NASA writes up summary of discoveries to date from its New Horizons mission to Pluto
NASA has penned down a summary of discoveries done by the space agency’s New Horizons mission to Pluto so far. They have written it four months after the craft sailed past the icy dwarf planet.
The discoveries included news of a young outcropping of mountains, rising up to 11,000 feet above the surface and may be active even today. The formation of mountains has taken place no longer than 100 million years back, which is almost negligible when the age of our solar system is taken into consideration.
The rest of the surface of Pluto lacks much in the way of craters, which is an indicator of its relative youth, and includes mainly nitrogen glaciers that ebb and flow over time.
In a statement, Jeff Moore of the New Horizons Geology, Geophysics and Imaging Team (GGI) at NASA’s Ames Research Center in Moffett Field, California, said that this was among the youngest surfaces they have ever seen in the solar system.

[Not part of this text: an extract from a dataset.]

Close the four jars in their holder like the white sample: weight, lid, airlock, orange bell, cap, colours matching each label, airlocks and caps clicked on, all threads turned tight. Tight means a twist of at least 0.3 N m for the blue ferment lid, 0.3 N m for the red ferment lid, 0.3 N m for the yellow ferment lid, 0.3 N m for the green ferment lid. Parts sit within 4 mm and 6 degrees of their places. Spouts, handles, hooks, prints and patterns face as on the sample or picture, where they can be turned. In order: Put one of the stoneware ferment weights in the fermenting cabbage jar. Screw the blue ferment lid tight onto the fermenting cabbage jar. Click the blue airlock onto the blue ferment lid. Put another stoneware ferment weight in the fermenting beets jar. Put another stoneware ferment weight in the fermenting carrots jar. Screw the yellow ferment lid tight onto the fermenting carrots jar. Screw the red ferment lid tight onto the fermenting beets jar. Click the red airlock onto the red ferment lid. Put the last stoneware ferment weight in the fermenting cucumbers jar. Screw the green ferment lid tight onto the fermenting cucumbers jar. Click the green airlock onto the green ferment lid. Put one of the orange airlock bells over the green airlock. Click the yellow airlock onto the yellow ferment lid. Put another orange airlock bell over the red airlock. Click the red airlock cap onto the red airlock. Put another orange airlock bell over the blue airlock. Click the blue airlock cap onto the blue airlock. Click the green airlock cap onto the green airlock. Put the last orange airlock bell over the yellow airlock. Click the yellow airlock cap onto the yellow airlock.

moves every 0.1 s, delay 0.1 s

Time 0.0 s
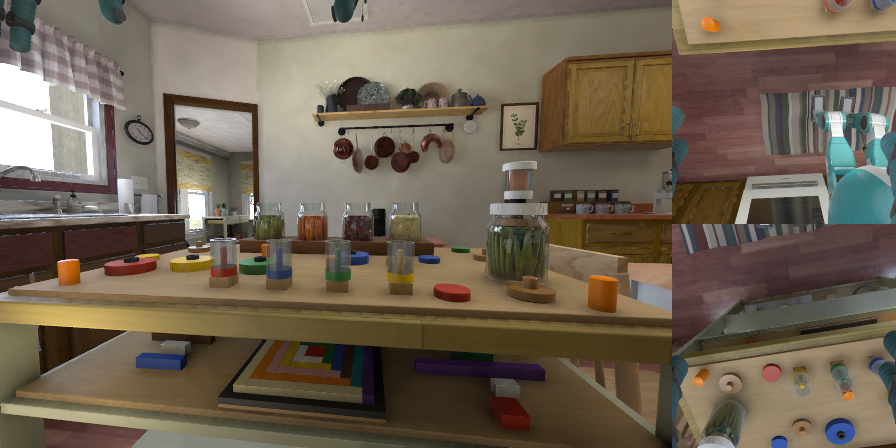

Meanwhile, latest views of largest moon of Pluto, Charon have shown a near-craterless surface also, with proof of crust fracturing all because of the cliffs, spanning 600 miles on the surface. The north pole has darker markings that may indicate some type of mineral deposits.
The icy dwarf planet ranges from 2.7 to 4.5 billion miles far from the Sun. Pluto’s strangely eccentric orbit brings it nearer than Neptune every 250 years or so for nearly 20 years at a time. The orbit of Pluto, unlike the 8 planets, is also inclined relative to the ecliptic, by a rather remarkable 17 degrees.